Устроился грузчиком на железнодорожной станции. Таскал мешки с кантским сахаром, бочки с тихоокеанской сельдью, ящики с виноградом, кубические тюки хлопка. Работа для квалифицированного шахтера не слишком завидная. Но, изо дня в день разгружая и нагружая товарные вагоны, думал: и его труд вливается в могучий поток, который в конце концов снесет с лица земли фашистскую нечисть.
И был доволен.
Единственное, что омрачало его душевный покой — одиночество. Как ни тягостна была служба под началом подпоручника Будзиковского, все же там — плечом к плечу — стояли свои ребята: и ершистый, с хитроватой ухмылкой Здислав Каспшак — он все еще, словно живой, стоит перед глазами, — и флегматичный, неразговорчивый, но надежный, как дубовый брус в штреке, Хенрик Заблонский, и шофер из Лодзи Мязга, и Кобылинский — обувщик из Познани…
Здесь он был один. Ни польского говора, ни знакомого лица.

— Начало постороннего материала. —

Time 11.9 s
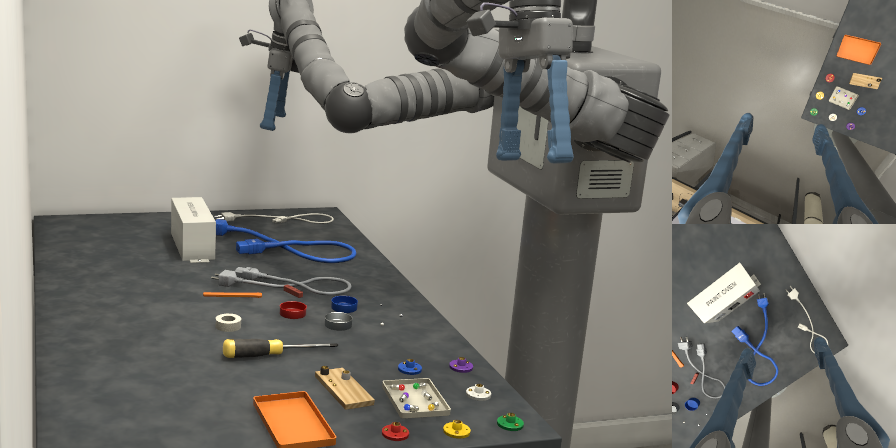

Тоска по родине и заставляла его в свободное от работы время бродить по тенистым и на диво прямым улицам и бульварам города. Общительный старичок-пенсионер, с которым он разговорился на бульваре, объяснил, что город начал свою жизнь, как военная крепость, и потому-то распланирован с солдатской строевой прямотой. Клены, липы, акации, в четыре ряда высаженные на широких улицах, еще больше подчеркивали военную выправку города. Думалось, что со временем, когда вместо глухих саманных заборов и мазаных халуп здесь вырастут современные дома, город станет образцом градостроительства и планирования.
Все здесь было необычным, непохожим на далекую, оставшуюся по ту сторону войны родину. Ручьи, бегущие в канавах вдоль тротуаров, черноглазые, черноволосые и чернолицые люди в тюбетейках и цветных женских халатах, крик ослов, нагруженных, как добрая арба, далекие горы, притрушенные снегом, жаркое, немилосердное солнце над самой головой. Высокомерные, презрительно глядящие на мир верблюды казались неправдоподобными, как ихтиозавры. Вспоминалась книжка, прочитанная еще в детстве: жаркие пески пустыни, сладостная тень и влага оазиса, верблюжий караван, покачивающийся вдали, люди в белых причудливых, как крем на пирожных, повязках на голове.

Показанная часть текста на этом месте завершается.